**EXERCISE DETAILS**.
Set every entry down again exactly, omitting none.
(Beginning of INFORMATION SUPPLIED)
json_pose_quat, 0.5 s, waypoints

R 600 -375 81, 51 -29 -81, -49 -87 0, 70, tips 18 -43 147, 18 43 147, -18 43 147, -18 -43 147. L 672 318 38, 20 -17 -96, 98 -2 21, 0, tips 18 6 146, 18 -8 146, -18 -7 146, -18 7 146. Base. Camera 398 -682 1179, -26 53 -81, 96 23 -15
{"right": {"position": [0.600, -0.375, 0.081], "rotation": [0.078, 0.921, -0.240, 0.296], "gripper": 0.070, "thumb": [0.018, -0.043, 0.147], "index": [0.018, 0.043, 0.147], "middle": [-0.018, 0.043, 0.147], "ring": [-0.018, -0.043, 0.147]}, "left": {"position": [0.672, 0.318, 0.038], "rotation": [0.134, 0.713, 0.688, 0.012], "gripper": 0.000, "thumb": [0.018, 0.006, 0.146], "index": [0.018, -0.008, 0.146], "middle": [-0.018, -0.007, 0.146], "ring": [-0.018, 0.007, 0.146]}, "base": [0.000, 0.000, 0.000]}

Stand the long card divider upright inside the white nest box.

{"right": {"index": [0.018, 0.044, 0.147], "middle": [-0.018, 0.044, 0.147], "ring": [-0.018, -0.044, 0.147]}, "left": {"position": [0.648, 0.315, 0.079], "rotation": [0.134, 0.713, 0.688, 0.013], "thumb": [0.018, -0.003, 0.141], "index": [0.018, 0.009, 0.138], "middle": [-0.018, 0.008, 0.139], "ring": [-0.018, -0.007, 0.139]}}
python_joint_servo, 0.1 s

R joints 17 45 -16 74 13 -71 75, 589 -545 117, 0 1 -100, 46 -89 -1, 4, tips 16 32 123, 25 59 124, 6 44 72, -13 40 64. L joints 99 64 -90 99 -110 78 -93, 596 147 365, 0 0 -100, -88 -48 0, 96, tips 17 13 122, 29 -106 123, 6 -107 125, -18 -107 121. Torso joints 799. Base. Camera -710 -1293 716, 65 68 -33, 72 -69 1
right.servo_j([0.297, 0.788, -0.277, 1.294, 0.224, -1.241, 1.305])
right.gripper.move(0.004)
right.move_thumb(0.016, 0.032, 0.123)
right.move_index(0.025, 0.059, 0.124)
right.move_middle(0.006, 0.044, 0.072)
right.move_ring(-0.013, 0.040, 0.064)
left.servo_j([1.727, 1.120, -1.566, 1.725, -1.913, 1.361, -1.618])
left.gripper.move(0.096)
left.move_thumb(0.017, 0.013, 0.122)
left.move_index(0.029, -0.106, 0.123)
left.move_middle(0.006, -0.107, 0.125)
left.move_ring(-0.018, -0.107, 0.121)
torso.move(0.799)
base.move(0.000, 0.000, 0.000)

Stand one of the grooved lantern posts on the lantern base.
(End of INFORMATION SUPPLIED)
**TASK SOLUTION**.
json_pose_quat, 0.5 s, waypoints

R 600 -375 81, 51 -29 -81, -49 -87 0, 70, tips 18 -43 147, 18 43 147, -18 43 147, -18 -43 147. L 672 318 38, 20 -17 -96, 98 -2 21, 0, tips 18 6 146, 18 -8 146, -18 -7 146, -18 7 146. Base. Camera 398 -682 1179, -26 53 -81, 96 23 -15
{"right": {"position": [0.600, -0.375, 0.081], "rotation": [0.078, 0.921, -0.240, 0.296], "gripper": 0.070, "thumb": [0.018, -0.043, 0.147], "index": [0.018, 0.043, 0.147], "middle": [-0.018, 0.043, 0.147], "ring": [-0.018, -0.043, 0.147]}, "left": {"position": [0.672, 0.318, 0.038], "rotation": [0.134, 0.713, 0.688, 0.012], "gripper": 0.000, "thumb": [0.018, 0.006, 0.146], "index": [0.018, -0.008, 0.146], "middle": [-0.018, -0.007, 0.146], "ring": [-0.018, 0.007, 0.146]}, "base": [0.000, 0.000, 0.000]}

Stand the long card divider upright inside the white nest box.

{"right": {"index": [0.018, 0.044, 0.147], "middle": [-0.018, 0.044, 0.147], "ring": [-0.018, -0.044, 0.147]}, "left": {"position": [0.648, 0.315, 0.079], "rotation": [0.134, 0.713, 0.688, 0.013], "thumb": [0.018, -0.003, 0.141], "index": [0.018, 0.009, 0.138], "middle": [-0.018, 0.008, 0.139], "ring": [-0.018, -0.007, 0.139]}}
python_joint_servo, 0.1 s

R joints 17 45 -16 74 13 -71 75, 589 -545 117, 0 1 -100, 46 -89 -1, 4, tips 16 32 123, 25 59 124, 6 44 72, -13 40 64. L joints 99 64 -90 99 -110 78 -93, 596 147 365, 0 0 -100, -88 -48 0, 96, tips 17 13 122, 29 -106 123, 6 -107 125, -18 -107 121. Torso joints 799. Base. Camera -710 -1293 716, 65 68 -33, 72 -69 1
right.servo_j([0.297, 0.788, -0.277, 1.294, 0.224, -1.241, 1.305])
right.gripper.move(0.004)
right.move_thumb(0.016, 0.032, 0.123)
right.move_index(0.025, 0.059, 0.124)
right.move_middle(0.006, 0.044, 0.072)
right.move_ring(-0.013, 0.040, 0.064)
left.servo_j([1.727, 1.120, -1.566, 1.725, -1.913, 1.361, -1.618])
left.gripper.move(0.096)
left.move_thumb(0.017, 0.013, 0.122)
left.move_index(0.029, -0.106, 0.123)
left.move_middle(0.006, -0.107, 0.125)
left.move_ring(-0.018, -0.107, 0.121)
torso.move(0.799)
base.move(0.000, 0.000, 0.000)

Stand one of the grooved lantern posts on the lantern base.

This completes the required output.